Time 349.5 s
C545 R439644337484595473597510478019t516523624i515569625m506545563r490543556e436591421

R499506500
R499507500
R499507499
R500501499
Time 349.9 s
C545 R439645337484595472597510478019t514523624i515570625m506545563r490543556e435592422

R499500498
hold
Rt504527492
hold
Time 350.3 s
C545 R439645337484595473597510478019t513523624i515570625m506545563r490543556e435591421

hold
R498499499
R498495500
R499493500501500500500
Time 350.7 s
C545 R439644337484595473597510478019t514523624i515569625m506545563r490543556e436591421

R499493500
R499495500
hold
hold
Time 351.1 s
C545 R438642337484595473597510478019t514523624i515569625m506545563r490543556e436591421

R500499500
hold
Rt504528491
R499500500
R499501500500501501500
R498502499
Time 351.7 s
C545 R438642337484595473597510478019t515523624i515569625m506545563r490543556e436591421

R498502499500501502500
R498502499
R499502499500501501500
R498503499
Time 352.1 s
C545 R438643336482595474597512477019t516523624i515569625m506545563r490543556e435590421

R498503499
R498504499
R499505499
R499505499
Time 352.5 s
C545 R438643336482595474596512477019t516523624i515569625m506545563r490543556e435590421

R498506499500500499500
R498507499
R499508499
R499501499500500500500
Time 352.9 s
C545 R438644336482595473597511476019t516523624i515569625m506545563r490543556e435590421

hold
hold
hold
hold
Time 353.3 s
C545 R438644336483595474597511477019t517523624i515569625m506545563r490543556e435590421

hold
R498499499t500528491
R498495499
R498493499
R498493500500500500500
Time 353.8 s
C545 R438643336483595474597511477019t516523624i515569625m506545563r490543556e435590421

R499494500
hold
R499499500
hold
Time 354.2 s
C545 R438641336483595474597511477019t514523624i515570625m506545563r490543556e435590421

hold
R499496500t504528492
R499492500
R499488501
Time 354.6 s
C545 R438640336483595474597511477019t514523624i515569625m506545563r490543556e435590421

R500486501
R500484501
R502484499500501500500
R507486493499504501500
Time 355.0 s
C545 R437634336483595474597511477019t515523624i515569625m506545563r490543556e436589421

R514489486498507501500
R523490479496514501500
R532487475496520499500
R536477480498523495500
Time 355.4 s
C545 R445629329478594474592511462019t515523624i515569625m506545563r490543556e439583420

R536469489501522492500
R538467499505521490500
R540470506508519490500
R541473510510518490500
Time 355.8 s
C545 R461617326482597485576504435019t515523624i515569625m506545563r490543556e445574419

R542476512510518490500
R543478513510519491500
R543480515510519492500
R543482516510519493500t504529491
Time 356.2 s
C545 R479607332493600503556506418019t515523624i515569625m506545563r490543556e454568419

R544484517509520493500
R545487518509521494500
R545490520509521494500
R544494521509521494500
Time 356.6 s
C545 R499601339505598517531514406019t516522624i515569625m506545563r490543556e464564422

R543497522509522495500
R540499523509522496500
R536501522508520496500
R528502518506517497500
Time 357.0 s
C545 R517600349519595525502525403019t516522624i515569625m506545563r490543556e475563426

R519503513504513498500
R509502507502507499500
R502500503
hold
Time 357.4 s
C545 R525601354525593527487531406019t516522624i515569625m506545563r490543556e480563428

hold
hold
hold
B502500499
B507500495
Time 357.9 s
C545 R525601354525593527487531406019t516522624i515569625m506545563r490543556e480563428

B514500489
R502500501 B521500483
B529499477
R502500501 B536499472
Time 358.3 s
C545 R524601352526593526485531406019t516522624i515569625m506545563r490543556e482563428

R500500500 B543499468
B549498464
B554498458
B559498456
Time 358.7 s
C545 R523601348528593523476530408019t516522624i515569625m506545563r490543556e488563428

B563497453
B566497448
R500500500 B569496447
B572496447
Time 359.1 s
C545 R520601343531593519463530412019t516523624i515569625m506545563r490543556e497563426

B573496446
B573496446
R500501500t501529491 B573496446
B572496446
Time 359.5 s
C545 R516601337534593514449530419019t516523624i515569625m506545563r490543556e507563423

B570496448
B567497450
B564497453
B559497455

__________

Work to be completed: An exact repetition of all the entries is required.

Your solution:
Time 349.5 s
C545 R439644337484595473597510478019t516523624i515569625m506545563r490543556e436591421

R499506500
R499507500
R499507499
R500501499
Time 349.9 s
C545 R439645337484595472597510478019t514523624i515570625m506545563r490543556e435592422

R499500498
hold
Rt504527492
hold
Time 350.3 s
C545 R439645337484595473597510478019t513523624i515570625m506545563r490543556e435591421

hold
R498499499
R498495500
R499493500501500500500
Time 350.7 s
C545 R439644337484595473597510478019t514523624i515569625m506545563r490543556e436591421

R499493500
R499495500
hold
hold
Time 351.1 s
C545 R438642337484595473597510478019t514523624i515569625m506545563r490543556e436591421

R500499500
hold
Rt504528491
R499500500
R499501500500501501500
R498502499
Time 351.7 s
C545 R438642337484595473597510478019t515523624i515569625m506545563r490543556e436591421

R498502499500501502500
R498502499
R499502499500501501500
R498503499
Time 352.1 s
C545 R438643336482595474597512477019t516523624i515569625m506545563r490543556e435590421

R498503499
R498504499
R499505499
R499505499
Time 352.5 s
C545 R438643336482595474596512477019t516523624i515569625m506545563r490543556e435590421

R498506499500500499500
R498507499
R499508499
R499501499500500500500
Time 352.9 s
C545 R438644336482595473597511476019t516523624i515569625m506545563r490543556e435590421

hold
hold
hold
hold
Time 353.3 s
C545 R438644336483595474597511477019t517523624i515569625m506545563r490543556e435590421

hold
R498499499t500528491
R498495499
R498493499
R498493500500500500500
Time 353.8 s
C545 R438643336483595474597511477019t516523624i515569625m506545563r490543556e435590421

R499494500
hold
R499499500
hold
Time 354.2 s
C545 R438641336483595474597511477019t514523624i515570625m506545563r490543556e435590421

hold
R499496500t504528492
R499492500
R499488501
Time 354.6 s
C545 R438640336483595474597511477019t514523624i515569625m506545563r490543556e435590421

R500486501
R500484501
R502484499500501500500
R507486493499504501500
Time 355.0 s
C545 R437634336483595474597511477019t515523624i515569625m506545563r490543556e436589421

R514489486498507501500
R523490479496514501500
R532487475496520499500
R536477480498523495500
Time 355.4 s
C545 R445629329478594474592511462019t515523624i515569625m506545563r490543556e439583420

R536469489501522492500
R538467499505521490500
R540470506508519490500
R541473510510518490500
Time 355.8 s
C545 R461617326482597485576504435019t515523624i515569625m506545563r490543556e445574419

R542476512510518490500
R543478513510519491500
R543480515510519492500
R543482516510519493500t504529491
Time 356.2 s
C545 R479607332493600503556506418019t515523624i515569625m506545563r490543556e454568419

R544484517509520493500
R545487518509521494500
R545490520509521494500
R544494521509521494500
Time 356.6 s
C545 R499601339505598517531514406019t516522624i515569625m506545563r490543556e464564422

R543497522509522495500
R540499523509522496500
R536501522508520496500
R528502518506517497500
Time 357.0 s
C545 R517600349519595525502525403019t516522624i515569625m506545563r490543556e475563426

R519503513504513498500
R509502507502507499500
R502500503
hold
Time 357.4 s
C545 R525601354525593527487531406019t516522624i515569625m506545563r490543556e480563428

hold
hold
hold
B502500499
B507500495
Time 357.9 s
C545 R525601354525593527487531406019t516522624i515569625m506545563r490543556e480563428

B514500489
R502500501 B521500483
B529499477
R502500501 B536499472
Time 358.3 s
C545 R524601352526593526485531406019t516522624i515569625m506545563r490543556e482563428

R500500500 B543499468
B549498464
B554498458
B559498456
Time 358.7 s
C545 R523601348528593523476530408019t516522624i515569625m506545563r490543556e488563428

B563497453
B566497448
R500500500 B569496447
B572496447
Time 359.1 s
C545 R520601343531593519463530412019t516523624i515569625m506545563r490543556e497563426

B573496446
B573496446
R500501500t501529491 B573496446
B572496446
Time 359.5 s
C545 R516601337534593514449530419019t516523624i515569625m506545563r490543556e507563423

B570496448
B567497450
B564497453
B559497455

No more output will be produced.